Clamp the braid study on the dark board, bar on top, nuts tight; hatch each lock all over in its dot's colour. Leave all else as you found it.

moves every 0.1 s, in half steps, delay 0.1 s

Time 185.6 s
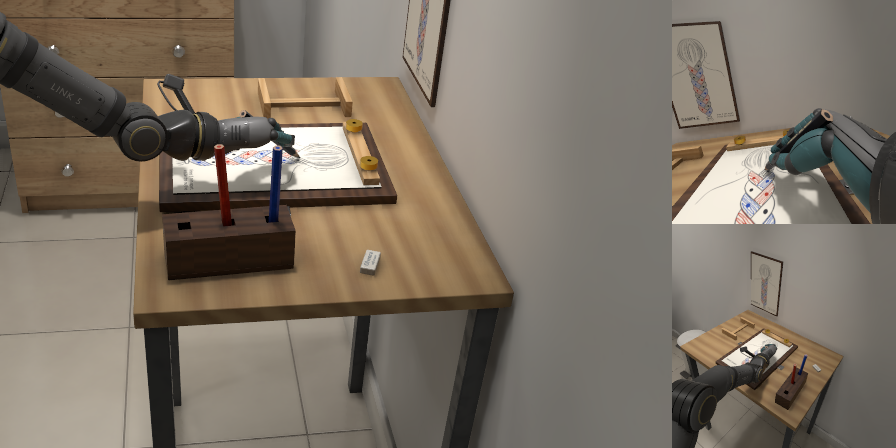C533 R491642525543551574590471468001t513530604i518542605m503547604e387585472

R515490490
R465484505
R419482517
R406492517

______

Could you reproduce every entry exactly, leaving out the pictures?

Clamp the braid study on the dark board, bar on top, nuts tight; hatch each lock all over in its dot's colour. Leave all else as you found it.

moves every 0.1 s, in half steps, delay 0.1 s

Time 185.6 s
C533 R491642525543551574590471468001t513530604i518542605m503547604e387585472

R515490490
R465484505
R419482517
R406492517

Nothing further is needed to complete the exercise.